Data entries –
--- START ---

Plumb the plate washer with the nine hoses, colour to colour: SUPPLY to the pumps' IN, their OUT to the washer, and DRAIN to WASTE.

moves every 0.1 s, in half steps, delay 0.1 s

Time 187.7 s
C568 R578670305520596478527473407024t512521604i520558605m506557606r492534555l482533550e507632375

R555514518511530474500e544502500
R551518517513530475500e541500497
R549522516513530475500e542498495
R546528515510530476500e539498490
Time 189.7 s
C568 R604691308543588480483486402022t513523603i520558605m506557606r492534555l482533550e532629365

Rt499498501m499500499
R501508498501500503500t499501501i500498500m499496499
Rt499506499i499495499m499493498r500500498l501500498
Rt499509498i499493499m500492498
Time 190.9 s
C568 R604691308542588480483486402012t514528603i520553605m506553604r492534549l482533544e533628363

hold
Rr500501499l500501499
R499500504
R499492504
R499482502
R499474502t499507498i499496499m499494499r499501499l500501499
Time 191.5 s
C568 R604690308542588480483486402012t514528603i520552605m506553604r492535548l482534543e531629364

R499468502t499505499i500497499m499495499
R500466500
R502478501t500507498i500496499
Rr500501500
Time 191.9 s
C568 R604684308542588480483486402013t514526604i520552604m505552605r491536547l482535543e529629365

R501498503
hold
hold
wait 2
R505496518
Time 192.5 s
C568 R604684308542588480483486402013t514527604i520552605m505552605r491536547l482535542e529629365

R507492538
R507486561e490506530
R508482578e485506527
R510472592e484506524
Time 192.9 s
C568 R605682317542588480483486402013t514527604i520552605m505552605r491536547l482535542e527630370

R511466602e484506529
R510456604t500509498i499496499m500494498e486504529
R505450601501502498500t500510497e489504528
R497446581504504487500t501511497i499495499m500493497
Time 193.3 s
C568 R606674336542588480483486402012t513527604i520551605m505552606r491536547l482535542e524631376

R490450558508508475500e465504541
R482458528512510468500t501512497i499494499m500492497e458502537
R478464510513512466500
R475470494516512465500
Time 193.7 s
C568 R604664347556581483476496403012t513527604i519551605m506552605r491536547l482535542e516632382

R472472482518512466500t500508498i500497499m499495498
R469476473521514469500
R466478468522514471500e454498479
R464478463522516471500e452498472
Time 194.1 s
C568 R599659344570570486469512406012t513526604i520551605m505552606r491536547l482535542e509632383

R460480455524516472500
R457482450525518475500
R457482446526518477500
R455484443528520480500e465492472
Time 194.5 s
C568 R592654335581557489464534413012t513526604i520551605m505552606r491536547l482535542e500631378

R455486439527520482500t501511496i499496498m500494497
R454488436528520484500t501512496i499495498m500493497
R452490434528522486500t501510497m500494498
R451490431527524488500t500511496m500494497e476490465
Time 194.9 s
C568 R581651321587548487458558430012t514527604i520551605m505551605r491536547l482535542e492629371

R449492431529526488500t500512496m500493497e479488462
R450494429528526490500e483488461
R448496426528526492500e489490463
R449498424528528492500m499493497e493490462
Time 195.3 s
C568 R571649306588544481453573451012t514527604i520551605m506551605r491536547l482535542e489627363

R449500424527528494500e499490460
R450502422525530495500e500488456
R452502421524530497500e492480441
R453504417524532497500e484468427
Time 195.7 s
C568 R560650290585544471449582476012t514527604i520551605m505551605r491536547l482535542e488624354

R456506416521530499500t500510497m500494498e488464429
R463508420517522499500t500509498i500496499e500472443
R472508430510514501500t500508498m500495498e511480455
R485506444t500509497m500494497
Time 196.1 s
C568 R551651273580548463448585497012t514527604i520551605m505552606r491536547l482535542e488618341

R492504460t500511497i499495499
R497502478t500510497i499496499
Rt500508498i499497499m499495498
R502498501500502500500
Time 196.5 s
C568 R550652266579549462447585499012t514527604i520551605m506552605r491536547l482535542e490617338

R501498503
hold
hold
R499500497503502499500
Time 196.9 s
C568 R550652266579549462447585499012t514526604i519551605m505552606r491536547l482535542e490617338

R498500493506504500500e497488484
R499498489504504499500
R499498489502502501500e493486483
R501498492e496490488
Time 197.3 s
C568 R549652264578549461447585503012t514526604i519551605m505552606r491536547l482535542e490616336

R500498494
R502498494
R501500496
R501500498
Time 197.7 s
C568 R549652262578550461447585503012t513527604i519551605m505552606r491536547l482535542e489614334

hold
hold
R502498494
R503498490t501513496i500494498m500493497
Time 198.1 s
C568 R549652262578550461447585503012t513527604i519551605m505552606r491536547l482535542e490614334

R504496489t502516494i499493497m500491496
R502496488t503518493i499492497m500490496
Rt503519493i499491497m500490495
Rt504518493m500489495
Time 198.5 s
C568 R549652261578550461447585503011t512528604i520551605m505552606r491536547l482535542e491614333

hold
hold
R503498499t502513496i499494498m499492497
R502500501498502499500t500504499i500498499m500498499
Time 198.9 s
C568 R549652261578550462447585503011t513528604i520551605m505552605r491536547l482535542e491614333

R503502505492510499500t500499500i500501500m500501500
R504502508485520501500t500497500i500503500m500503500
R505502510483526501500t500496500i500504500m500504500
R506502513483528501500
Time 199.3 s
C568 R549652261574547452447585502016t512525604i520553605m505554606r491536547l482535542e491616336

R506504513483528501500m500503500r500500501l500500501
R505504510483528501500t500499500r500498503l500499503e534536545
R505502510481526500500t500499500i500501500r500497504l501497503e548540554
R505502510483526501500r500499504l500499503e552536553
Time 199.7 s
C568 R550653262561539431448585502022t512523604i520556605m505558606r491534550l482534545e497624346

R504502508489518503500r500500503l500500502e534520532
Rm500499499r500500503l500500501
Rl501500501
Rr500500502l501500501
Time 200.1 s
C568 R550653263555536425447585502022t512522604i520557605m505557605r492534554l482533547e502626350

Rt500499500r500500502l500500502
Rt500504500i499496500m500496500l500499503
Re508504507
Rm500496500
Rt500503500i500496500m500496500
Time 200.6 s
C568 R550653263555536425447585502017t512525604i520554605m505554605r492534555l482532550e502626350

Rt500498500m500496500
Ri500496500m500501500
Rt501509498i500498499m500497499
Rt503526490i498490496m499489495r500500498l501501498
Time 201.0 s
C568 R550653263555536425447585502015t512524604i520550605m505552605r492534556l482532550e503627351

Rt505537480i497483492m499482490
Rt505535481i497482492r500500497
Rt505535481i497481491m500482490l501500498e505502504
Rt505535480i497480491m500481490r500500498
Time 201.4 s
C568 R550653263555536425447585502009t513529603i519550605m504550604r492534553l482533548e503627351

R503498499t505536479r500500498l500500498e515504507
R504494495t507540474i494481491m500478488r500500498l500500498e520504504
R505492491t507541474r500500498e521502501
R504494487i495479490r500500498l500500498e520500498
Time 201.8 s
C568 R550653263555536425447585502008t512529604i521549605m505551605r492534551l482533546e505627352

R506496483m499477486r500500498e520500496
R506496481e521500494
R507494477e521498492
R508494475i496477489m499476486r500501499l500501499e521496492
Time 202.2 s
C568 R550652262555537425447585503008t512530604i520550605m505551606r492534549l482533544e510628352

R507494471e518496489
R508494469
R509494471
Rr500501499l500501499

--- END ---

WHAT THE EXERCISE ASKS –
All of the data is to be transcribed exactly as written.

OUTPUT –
Plumb the plate washer with the nine hoses, colour to colour: SUPPLY to the pumps' IN, their OUT to the washer, and DRAIN to WASTE.

moves every 0.1 s, in half steps, delay 0.1 s

Time 187.7 s
C568 R578670305520596478527473407024t512521604i520558605m506557606r492534555l482533550e507632375

R555514518511530474500e544502500
R551518517513530475500e541500497
R549522516513530475500e542498495
R546528515510530476500e539498490
Time 189.7 s
C568 R604691308543588480483486402022t513523603i520558605m506557606r492534555l482533550e532629365

Rt499498501m499500499
R501508498501500503500t499501501i500498500m499496499
Rt499506499i499495499m499493498r500500498l501500498
Rt499509498i499493499m500492498
Time 190.9 s
C568 R604691308542588480483486402012t514528603i520553605m506553604r492534549l482533544e533628363

hold
Rr500501499l500501499
R499500504
R499492504
R499482502
R499474502t499507498i499496499m499494499r499501499l500501499
Time 191.5 s
C568 R604690308542588480483486402012t514528603i520552605m506553604r492535548l482534543e531629364

R499468502t499505499i500497499m499495499
R500466500
R502478501t500507498i500496499
Rr500501500
Time 191.9 s
C568 R604684308542588480483486402013t514526604i520552604m505552605r491536547l482535543e529629365

R501498503
hold
hold
wait 2
R505496518
Time 192.5 s
C568 R604684308542588480483486402013t514527604i520552605m505552605r491536547l482535542e529629365

R507492538
R507486561e490506530
R508482578e485506527
R510472592e484506524
Time 192.9 s
C568 R605682317542588480483486402013t514527604i520552605m505552605r491536547l482535542e527630370

R511466602e484506529
R510456604t500509498i499496499m500494498e486504529
R505450601501502498500t500510497e489504528
R497446581504504487500t501511497i499495499m500493497
Time 193.3 s
C568 R606674336542588480483486402012t513527604i520551605m505552606r491536547l482535542e524631376

R490450558508508475500e465504541
R482458528512510468500t501512497i499494499m500492497e458502537
R478464510513512466500
R475470494516512465500
Time 193.7 s
C568 R604664347556581483476496403012t513527604i519551605m506552605r491536547l482535542e516632382

R472472482518512466500t500508498i500497499m499495498
R469476473521514469500
R466478468522514471500e454498479
R464478463522516471500e452498472
Time 194.1 s
C568 R599659344570570486469512406012t513526604i520551605m505552606r491536547l482535542e509632383

R460480455524516472500
R457482450525518475500
R457482446526518477500
R455484443528520480500e465492472
Time 194.5 s
C568 R592654335581557489464534413012t513526604i520551605m505552606r491536547l482535542e500631378

R455486439527520482500t501511496i499496498m500494497
R454488436528520484500t501512496i499495498m500493497
R452490434528522486500t501510497m500494498
R451490431527524488500t500511496m500494497e476490465
Time 194.9 s
C568 R581651321587548487458558430012t514527604i520551605m505551605r491536547l482535542e492629371

R449492431529526488500t500512496m500493497e479488462
R450494429528526490500e483488461
R448496426528526492500e489490463
R449498424528528492500m499493497e493490462
Time 195.3 s
C568 R571649306588544481453573451012t514527604i520551605m506551605r491536547l482535542e489627363

R449500424527528494500e499490460
R450502422525530495500e500488456
R452502421524530497500e492480441
R453504417524532497500e484468427
Time 195.7 s
C568 R560650290585544471449582476012t514527604i520551605m505551605r491536547l482535542e488624354

R456506416521530499500t500510497m500494498e488464429
R463508420517522499500t500509498i500496499e500472443
R472508430510514501500t500508498m500495498e511480455
R485506444t500509497m500494497
Time 196.1 s
C568 R551651273580548463448585497012t514527604i520551605m505552606r491536547l482535542e488618341

R492504460t500511497i499495499
R497502478t500510497i499496499
Rt500508498i499497499m499495498
R502498501500502500500
Time 196.5 s
C568 R550652266579549462447585499012t514527604i520551605m506552605r491536547l482535542e490617338

R501498503
hold
hold
R499500497503502499500
Time 196.9 s
C568 R550652266579549462447585499012t514526604i519551605m505552606r491536547l482535542e490617338

R498500493506504500500e497488484
R499498489504504499500
R499498489502502501500e493486483
R501498492e496490488
Time 197.3 s
C568 R549652264578549461447585503012t514526604i519551605m505552606r491536547l482535542e490616336

R500498494
R502498494
R501500496
R501500498
Time 197.7 s
C568 R549652262578550461447585503012t513527604i519551605m505552606r491536547l482535542e489614334

hold
hold
R502498494
R503498490t501513496i500494498m500493497
Time 198.1 s
C568 R549652262578550461447585503012t513527604i519551605m505552606r491536547l482535542e490614334

R504496489t502516494i499493497m500491496
R502496488t503518493i499492497m500490496
Rt503519493i499491497m500490495
Rt504518493m500489495
Time 198.5 s
C568 R549652261578550461447585503011t512528604i520551605m505552606r491536547l482535542e491614333

hold
hold
R503498499t502513496i499494498m499492497
R502500501498502499500t500504499i500498499m500498499
Time 198.9 s
C568 R549652261578550462447585503011t513528604i520551605m505552605r491536547l482535542e491614333

R503502505492510499500t500499500i500501500m500501500
R504502508485520501500t500497500i500503500m500503500
R505502510483526501500t500496500i500504500m500504500
R506502513483528501500
Time 199.3 s
C568 R549652261574547452447585502016t512525604i520553605m505554606r491536547l482535542e491616336

R506504513483528501500m500503500r500500501l500500501
R505504510483528501500t500499500r500498503l500499503e534536545
R505502510481526500500t500499500i500501500r500497504l501497503e548540554
R505502510483526501500r500499504l500499503e552536553
Time 199.7 s
C568 R550653262561539431448585502022t512523604i520556605m505558606r491534550l482534545e497624346

R504502508489518503500r500500503l500500502e534520532
Rm500499499r500500503l500500501
Rl501500501
Rr500500502l501500501
Time 200.1 s
C568 R550653263555536425447585502022t512522604i520557605m505557605r492534554l482533547e502626350

Rt500499500r500500502l500500502
Rt500504500i499496500m500496500l500499503
Re508504507
Rm500496500
Rt500503500i500496500m500496500
Time 200.6 s
C568 R550653263555536425447585502017t512525604i520554605m505554605r492534555l482532550e502626350

Rt500498500m500496500
Ri500496500m500501500
Rt501509498i500498499m500497499
Rt503526490i498490496m499489495r500500498l501501498
Time 201.0 s
C568 R550653263555536425447585502015t512524604i520550605m505552605r492534556l482532550e503627351

Rt505537480i497483492m499482490
Rt505535481i497482492r500500497
Rt505535481i497481491m500482490l501500498e505502504
Rt505535480i497480491m500481490r500500498
Time 201.4 s
C568 R550653263555536425447585502009t513529603i519550605m504550604r492534553l482533548e503627351

R503498499t505536479r500500498l500500498e515504507
R504494495t507540474i494481491m500478488r500500498l500500498e520504504
R505492491t507541474r500500498e521502501
R504494487i495479490r500500498l500500498e520500498
Time 201.8 s
C568 R550653263555536425447585502008t512529604i521549605m505551605r492534551l482533546e505627352

R506496483m499477486r500500498e520500496
R506496481e521500494
R507494477e521498492
R508494475i496477489m499476486r500501499l500501499e521496492
Time 202.2 s
C568 R550652262555537425447585503008t512530604i520550605m505551606r492534549l482533544e510628352

R507494471e518496489
R508494469
R509494471
Rr500501499l500501499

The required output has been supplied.